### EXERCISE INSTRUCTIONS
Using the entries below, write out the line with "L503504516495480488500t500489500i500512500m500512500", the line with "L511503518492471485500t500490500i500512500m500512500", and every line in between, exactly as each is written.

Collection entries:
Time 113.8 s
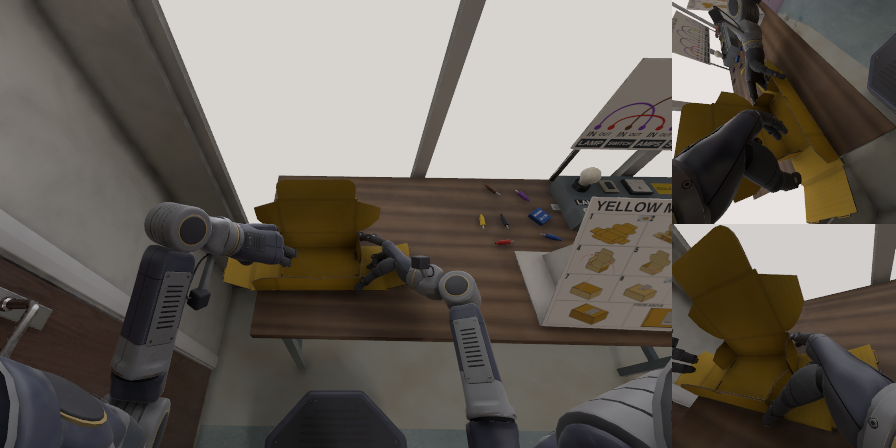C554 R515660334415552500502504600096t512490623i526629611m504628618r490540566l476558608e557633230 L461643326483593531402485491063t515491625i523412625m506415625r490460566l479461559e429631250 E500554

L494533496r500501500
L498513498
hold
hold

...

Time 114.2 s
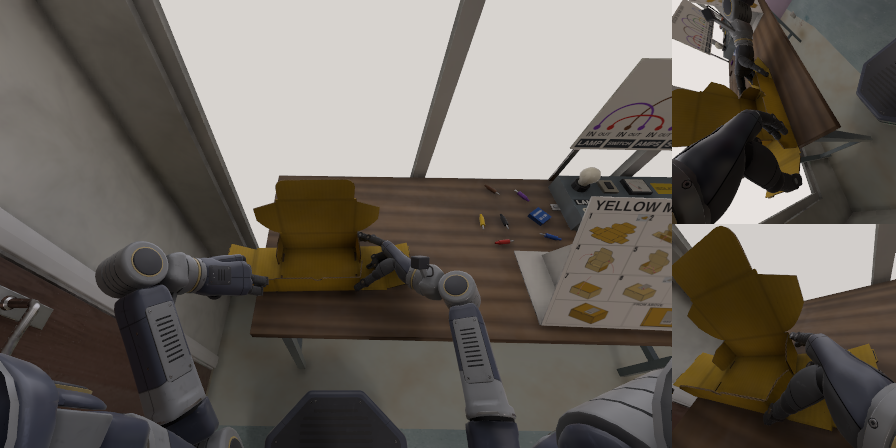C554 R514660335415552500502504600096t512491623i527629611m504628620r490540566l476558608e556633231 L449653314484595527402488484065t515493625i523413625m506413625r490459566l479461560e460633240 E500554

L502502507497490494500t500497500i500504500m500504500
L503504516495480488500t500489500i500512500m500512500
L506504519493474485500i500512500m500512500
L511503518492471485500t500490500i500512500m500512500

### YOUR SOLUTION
L503504516495480488500t500489500i500512500m500512500
L506504519493474485500i500512500m500512500
L511503518492471485500t500490500i500512500m500512500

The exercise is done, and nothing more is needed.